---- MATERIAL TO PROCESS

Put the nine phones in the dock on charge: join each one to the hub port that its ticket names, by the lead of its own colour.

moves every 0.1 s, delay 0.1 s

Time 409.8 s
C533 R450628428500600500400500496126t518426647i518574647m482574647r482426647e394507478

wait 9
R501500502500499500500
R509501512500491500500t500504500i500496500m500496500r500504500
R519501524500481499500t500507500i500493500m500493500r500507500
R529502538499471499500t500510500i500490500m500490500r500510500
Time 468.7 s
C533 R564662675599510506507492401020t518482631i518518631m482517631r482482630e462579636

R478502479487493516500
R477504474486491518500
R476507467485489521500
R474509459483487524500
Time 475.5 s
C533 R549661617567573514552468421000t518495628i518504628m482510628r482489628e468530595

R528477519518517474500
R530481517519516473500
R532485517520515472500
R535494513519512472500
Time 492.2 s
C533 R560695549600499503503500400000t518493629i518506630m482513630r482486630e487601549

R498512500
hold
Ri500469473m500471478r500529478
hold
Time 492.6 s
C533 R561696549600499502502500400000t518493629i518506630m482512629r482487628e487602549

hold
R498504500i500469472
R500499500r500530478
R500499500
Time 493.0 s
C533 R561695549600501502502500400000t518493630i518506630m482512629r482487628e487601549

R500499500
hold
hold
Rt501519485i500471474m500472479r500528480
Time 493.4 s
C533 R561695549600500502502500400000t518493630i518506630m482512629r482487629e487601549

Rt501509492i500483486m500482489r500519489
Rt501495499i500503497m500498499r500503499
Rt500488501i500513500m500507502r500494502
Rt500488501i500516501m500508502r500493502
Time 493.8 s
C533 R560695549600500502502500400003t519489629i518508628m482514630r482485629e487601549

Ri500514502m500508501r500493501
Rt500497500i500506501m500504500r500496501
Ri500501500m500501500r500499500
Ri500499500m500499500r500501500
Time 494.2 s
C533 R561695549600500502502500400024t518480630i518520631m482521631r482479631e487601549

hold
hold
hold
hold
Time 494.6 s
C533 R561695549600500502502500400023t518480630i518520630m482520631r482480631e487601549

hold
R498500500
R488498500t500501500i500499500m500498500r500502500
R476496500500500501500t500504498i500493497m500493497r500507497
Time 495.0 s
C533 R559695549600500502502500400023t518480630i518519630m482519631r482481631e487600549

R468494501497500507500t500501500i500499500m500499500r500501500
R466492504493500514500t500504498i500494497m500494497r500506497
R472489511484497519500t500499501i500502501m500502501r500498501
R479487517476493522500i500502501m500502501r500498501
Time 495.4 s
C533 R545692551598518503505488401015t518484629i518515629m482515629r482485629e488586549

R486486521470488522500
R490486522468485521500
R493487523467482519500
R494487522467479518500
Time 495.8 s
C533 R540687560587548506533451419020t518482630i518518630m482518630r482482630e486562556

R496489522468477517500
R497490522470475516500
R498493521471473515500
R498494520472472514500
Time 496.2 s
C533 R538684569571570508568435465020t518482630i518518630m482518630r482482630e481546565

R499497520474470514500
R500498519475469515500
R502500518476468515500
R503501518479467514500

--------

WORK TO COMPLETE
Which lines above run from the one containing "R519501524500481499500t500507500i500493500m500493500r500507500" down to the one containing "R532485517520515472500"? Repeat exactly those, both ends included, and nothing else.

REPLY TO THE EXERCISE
R519501524500481499500t500507500i500493500m500493500r500507500
R529502538499471499500t500510500i500490500m500490500r500510500
Time 468.7 s
C533 R564662675599510506507492401020t518482631i518518631m482517631r482482630e462579636

R478502479487493516500
R477504474486491518500
R476507467485489521500
R474509459483487524500
Time 475.5 s
C533 R549661617567573514552468421000t518495628i518504628m482510628r482489628e468530595

R528477519518517474500
R530481517519516473500
R532485517520515472500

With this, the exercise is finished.